Well, at my company, we wasted several programmers years trying to do an in-house optimization as part of a code cleanup. It didn't work; the designer of the new system was incompetant. The new code is as ugly as the old; and the "optimizations" slowed things down so badly that we bought new hardware to solve the problem. How did we eventually triple the throughput of our program? We ran four copies in parallel on a quad-CPU machine. ;-)

In many places, putting just two contract programmers on a project for three weeks costs the company about $10,000. Buying $10,000 worth of hardware is probably going to give you a faster running program, sooner, for the same cost to the company. If the program gets scrapped by upper management, the company can still make use of the hardware; it's a generally valuable asset. Not so for the optimized code; it's a strictly limited use asset. Unlike the optimization effort, the hardware optimization is very unlikely to introduce bugs into the software. Unless you're buying a lot of hardware, (and most companies aren't) it's just no contest.

So, unless you work for Microsoft, or some other software vendor, you don't need to optimize code as badly as you need it to be bug free. Fast hardware is cheap. Fast software is expensive.

we wasted several programmers years trying to do an in-house optimization as part of a code cleanup.

Seems to me, part of the problem is right there. If you're doing code clean-up, you're attempting to make your code more maintainable, readable, modularized etc. If you're doing optimization, you're attempting to make it more efficient. Doing both at the same time is inordinately difficult and makes failure at both more likely. I'd posit that even if you're a wizard who knows every nook and cranny of perl and can mentally juggle thousands of lines of code, you're probably better off doing clean-up and optimization in several alternating passes (I'm certainly no such wizard, so this is pure speculation on my part, but it makes sense).

This is also where I have most problems with the OP. While I agree that performance optimization is often important and probably does not get enough good press these days, I think it is dangerous to want to do too much of it too soon. It's hard enough coming up with a program design which is flexible yet simple. Strongly leaning towards optimization at the same time makes things infinitely harder and there aren't many people who can pull it off well. Also, I think it'll always be easier to refactor maintainable code for optimization than it will be to turn optimized but messy code into something another mortal can understand and maintain.

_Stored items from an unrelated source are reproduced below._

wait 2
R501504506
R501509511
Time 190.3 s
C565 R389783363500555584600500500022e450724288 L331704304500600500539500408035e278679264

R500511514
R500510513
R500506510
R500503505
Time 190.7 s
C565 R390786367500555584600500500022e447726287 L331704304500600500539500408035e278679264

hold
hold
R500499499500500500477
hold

Seems to me, part of the problem is right there. That was actually minor, compared to a lot of other stuff. A fellow coder who reviewed the system afterwards privately wondered whether the system architect was fully sane or not. I think it's possible to design in efficiency; like the OP suggests. I just think the approach we took for it was absurd (the designer waffled constantly; trading speed for baroque extensions, and simplicity for speed, until we had something that was neither simple nor fast; and any extensibility it might have gained was lost under a blanket of complete incomprehensibility brought on by excessive complexity. )

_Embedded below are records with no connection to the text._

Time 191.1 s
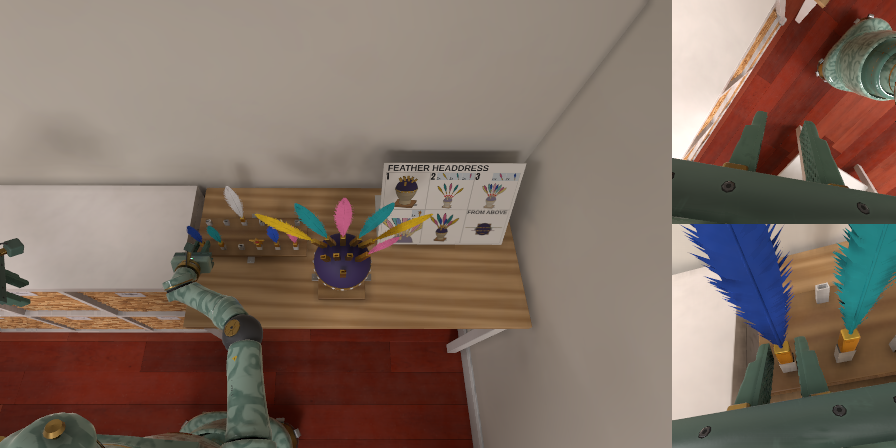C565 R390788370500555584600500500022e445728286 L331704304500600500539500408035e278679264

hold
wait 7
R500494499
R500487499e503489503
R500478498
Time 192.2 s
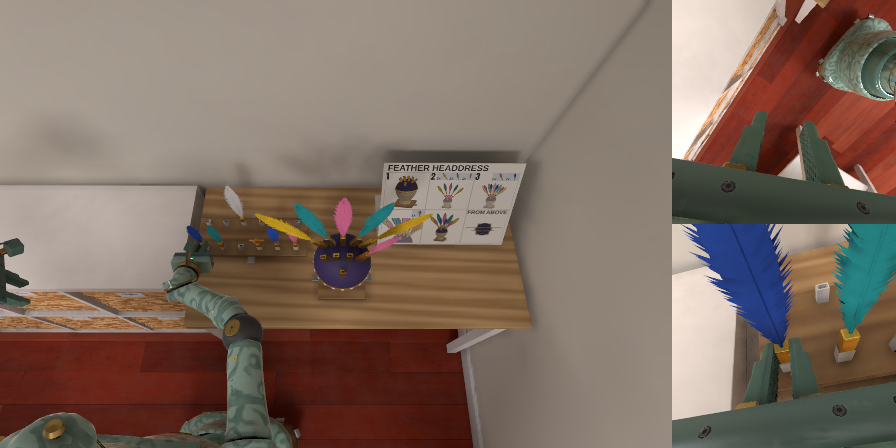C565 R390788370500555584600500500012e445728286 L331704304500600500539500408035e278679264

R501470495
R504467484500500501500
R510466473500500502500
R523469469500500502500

Also, I think it'll always be easier to refactor maintainable code for optimization than it will be to turn optimized but messy code into something another mortal can understand and maintain.

Sure, but it's easier to refactor optimized, maintable code than it is to refactor messy, non-optimized code as well. By definition, "messy" code is hard to refactor.

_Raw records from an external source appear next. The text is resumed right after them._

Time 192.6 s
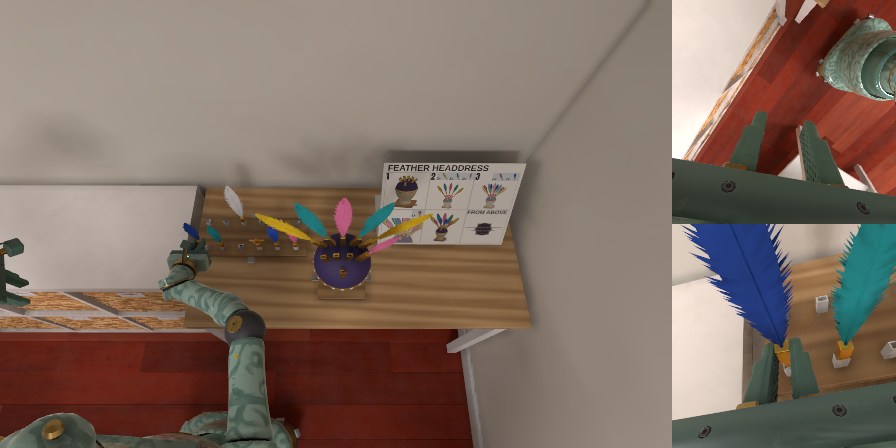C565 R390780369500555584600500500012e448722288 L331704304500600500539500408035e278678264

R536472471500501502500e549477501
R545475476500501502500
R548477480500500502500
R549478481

It's certainly possible to write maintainable and optimized code. If it wasn't, you couldn't refactor it; so why not strive to write it clearly in the first place?

The effort required to make optimized code maintainable is often higher, but therefore so is the incentive to make it maintainable. A good programmer knows that confusing code will probably cost the company money someday, and avoids writing it. If he can't make the code clear, he at least puts in extra, full page documentation, complete with formal proofs of algorithmic correctness if neccessary.

Much of the extra effort involved in optimizing code goes not into the algorithms themselves, but rather into presenting the code and the documentation in as clear, straightforward, and understandable fashion as is possible given the complexity of the implementation.

In any program, the most important thing to communicate is usually NOT the code itself: it's the intended results of the code. If the intention of the code is clear, then someone else can fix my bugs, even if I die or get hit by a bus. If no one knows what a given section of code is going to do, or how, or why, well, it's nearly impossible to find or fix any flaws in the methodology, isn't it?

So, it's true in a sense that optimizing code is "less important", in the sense that it takes more time (and hence money) for the same output. On the other hand, sometimes optimization means "getting rid of what you don't really need", and simplifying your design; and that can be a big win for performance *AND* development time.

Just some thoughts...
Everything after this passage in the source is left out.